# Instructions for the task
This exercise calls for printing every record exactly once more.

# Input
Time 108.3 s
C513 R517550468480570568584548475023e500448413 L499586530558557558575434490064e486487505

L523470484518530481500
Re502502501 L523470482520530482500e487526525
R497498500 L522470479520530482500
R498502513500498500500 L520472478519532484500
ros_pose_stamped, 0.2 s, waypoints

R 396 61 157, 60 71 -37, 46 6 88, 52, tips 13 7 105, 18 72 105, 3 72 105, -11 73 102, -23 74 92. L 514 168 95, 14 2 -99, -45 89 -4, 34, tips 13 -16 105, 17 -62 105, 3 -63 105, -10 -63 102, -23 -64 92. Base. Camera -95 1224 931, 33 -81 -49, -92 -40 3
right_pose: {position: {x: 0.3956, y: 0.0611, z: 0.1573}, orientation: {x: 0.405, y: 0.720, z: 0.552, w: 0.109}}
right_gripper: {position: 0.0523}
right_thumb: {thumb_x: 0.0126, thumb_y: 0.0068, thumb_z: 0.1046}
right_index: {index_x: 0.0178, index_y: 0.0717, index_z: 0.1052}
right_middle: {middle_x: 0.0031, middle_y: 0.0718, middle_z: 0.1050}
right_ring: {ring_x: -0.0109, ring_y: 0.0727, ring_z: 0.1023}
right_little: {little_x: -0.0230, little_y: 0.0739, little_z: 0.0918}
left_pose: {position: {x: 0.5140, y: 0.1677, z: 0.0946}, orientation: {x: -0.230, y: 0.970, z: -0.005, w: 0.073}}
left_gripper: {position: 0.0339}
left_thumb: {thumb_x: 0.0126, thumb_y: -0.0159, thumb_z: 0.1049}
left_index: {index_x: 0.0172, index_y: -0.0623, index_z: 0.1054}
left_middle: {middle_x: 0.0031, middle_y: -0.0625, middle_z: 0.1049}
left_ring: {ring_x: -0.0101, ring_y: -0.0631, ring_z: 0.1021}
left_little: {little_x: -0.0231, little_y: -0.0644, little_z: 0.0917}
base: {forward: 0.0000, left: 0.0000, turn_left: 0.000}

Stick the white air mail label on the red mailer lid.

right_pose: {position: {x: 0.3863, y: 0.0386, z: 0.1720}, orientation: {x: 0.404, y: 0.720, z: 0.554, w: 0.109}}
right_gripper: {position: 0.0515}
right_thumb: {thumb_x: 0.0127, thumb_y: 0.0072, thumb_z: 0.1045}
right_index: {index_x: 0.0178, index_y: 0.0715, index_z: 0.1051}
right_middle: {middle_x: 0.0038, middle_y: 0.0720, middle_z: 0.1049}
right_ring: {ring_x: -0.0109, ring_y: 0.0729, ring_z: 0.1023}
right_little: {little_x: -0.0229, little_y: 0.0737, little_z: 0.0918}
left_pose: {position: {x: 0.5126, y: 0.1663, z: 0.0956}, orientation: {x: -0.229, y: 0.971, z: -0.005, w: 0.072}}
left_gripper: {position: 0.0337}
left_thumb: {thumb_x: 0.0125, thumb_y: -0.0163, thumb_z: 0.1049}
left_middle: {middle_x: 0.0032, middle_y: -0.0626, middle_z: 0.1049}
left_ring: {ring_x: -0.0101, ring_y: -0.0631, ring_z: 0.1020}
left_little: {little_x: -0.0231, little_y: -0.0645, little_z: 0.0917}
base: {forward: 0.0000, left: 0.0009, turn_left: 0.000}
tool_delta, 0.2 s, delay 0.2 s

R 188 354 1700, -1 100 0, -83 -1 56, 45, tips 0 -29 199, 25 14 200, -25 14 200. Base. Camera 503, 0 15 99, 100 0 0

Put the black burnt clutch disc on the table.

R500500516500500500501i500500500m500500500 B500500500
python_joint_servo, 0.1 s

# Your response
Time 108.3 s
C513 R517550468480570568584548475023e500448413 L499586530558557558575434490064e486487505

L523470484518530481500
Re502502501 L523470482520530482500e487526525
R497498500 L522470479520530482500
R498502513500498500500 L520472478519532484500
ros_pose_stamped, 0.2 s, waypoints

R 396 61 157, 60 71 -37, 46 6 88, 52, tips 13 7 105, 18 72 105, 3 72 105, -11 73 102, -23 74 92. L 514 168 95, 14 2 -99, -45 89 -4, 34, tips 13 -16 105, 17 -62 105, 3 -63 105, -10 -63 102, -23 -64 92. Base. Camera -95 1224 931, 33 -81 -49, -92 -40 3
right_pose: {position: {x: 0.3956, y: 0.0611, z: 0.1573}, orientation: {x: 0.405, y: 0.720, z: 0.552, w: 0.109}}
right_gripper: {position: 0.0523}
right_thumb: {thumb_x: 0.0126, thumb_y: 0.0068, thumb_z: 0.1046}
right_index: {index_x: 0.0178, index_y: 0.0717, index_z: 0.1052}
right_middle: {middle_x: 0.0031, middle_y: 0.0718, middle_z: 0.1050}
right_ring: {ring_x: -0.0109, ring_y: 0.0727, ring_z: 0.1023}
right_little: {little_x: -0.0230, little_y: 0.0739, little_z: 0.0918}
left_pose: {position: {x: 0.5140, y: 0.1677, z: 0.0946}, orientation: {x: -0.230, y: 0.970, z: -0.005, w: 0.073}}
left_gripper: {position: 0.0339}
left_thumb: {thumb_x: 0.0126, thumb_y: -0.0159, thumb_z: 0.1049}
left_index: {index_x: 0.0172, index_y: -0.0623, index_z: 0.1054}
left_middle: {middle_x: 0.0031, middle_y: -0.0625, middle_z: 0.1049}
left_ring: {ring_x: -0.0101, ring_y: -0.0631, ring_z: 0.1021}
left_little: {little_x: -0.0231, little_y: -0.0644, little_z: 0.0917}
base: {forward: 0.0000, left: 0.0000, turn_left: 0.000}

Stick the white air mail label on the red mailer lid.

right_pose: {position: {x: 0.3863, y: 0.0386, z: 0.1720}, orientation: {x: 0.404, y: 0.720, z: 0.554, w: 0.109}}
right_gripper: {position: 0.0515}
right_thumb: {thumb_x: 0.0127, thumb_y: 0.0072, thumb_z: 0.1045}
right_index: {index_x: 0.0178, index_y: 0.0715, index_z: 0.1051}
right_middle: {middle_x: 0.0038, middle_y: 0.0720, middle_z: 0.1049}
right_ring: {ring_x: -0.0109, ring_y: 0.0729, ring_z: 0.1023}
right_little: {little_x: -0.0229, little_y: 0.0737, little_z: 0.0918}
left_pose: {position: {x: 0.5126, y: 0.1663, z: 0.0956}, orientation: {x: -0.229, y: 0.971, z: -0.005, w: 0.072}}
left_gripper: {position: 0.0337}
left_thumb: {thumb_x: 0.0125, thumb_y: -0.0163, thumb_z: 0.1049}
left_middle: {middle_x: 0.0032, middle_y: -0.0626, middle_z: 0.1049}
left_ring: {ring_x: -0.0101, ring_y: -0.0631, ring_z: 0.1020}
left_little: {little_x: -0.0231, little_y: -0.0645, little_z: 0.0917}
base: {forward: 0.0000, left: 0.0009, turn_left: 0.000}
tool_delta, 0.2 s, delay 0.2 s

R 188 354 1700, -1 100 0, -83 -1 56, 45, tips 0 -29 199, 25 14 200, -25 14 200. Base. Camera 503, 0 15 99, 100 0 0

Put the black burnt clutch disc on the table.

R500500516500500500501i500500500m500500500 B500500500
python_joint_servo, 0.1 s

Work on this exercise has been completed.